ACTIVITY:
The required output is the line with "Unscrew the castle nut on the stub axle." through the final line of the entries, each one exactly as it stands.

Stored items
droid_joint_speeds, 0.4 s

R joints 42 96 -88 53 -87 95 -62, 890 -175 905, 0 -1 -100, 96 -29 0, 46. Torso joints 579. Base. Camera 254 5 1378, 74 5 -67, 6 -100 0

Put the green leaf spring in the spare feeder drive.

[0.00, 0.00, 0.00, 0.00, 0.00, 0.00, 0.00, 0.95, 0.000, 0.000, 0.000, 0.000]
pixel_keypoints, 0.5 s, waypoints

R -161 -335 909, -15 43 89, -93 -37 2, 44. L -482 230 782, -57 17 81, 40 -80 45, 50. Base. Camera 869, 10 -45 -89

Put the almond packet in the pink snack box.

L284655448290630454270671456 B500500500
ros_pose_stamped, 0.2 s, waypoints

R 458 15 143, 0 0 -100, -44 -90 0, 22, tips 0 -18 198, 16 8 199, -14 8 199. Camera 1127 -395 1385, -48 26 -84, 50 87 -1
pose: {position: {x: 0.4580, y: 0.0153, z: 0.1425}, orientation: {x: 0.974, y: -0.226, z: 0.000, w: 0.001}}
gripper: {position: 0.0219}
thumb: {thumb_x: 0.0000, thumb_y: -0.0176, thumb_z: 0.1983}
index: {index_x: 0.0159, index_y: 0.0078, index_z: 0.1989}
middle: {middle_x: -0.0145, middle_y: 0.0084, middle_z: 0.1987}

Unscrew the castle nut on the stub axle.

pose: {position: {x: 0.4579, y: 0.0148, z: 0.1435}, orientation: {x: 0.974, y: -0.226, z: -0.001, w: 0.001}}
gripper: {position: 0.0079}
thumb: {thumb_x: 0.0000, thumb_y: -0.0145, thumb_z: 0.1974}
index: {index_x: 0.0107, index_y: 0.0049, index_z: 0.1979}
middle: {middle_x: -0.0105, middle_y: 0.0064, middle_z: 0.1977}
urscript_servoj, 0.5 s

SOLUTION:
Unscrew the castle nut on the stub axle.

pose: {position: {x: 0.4579, y: 0.0148, z: 0.1435}, orientation: {x: 0.974, y: -0.226, z: -0.001, w: 0.001}}
gripper: {position: 0.0079}
thumb: {thumb_x: 0.0000, thumb_y: -0.0145, thumb_z: 0.1974}
index: {index_x: 0.0107, index_y: 0.0049, index_z: 0.1979}
middle: {middle_x: -0.0105, middle_y: 0.0064, middle_z: 0.1977}
urscript_servoj, 0.5 s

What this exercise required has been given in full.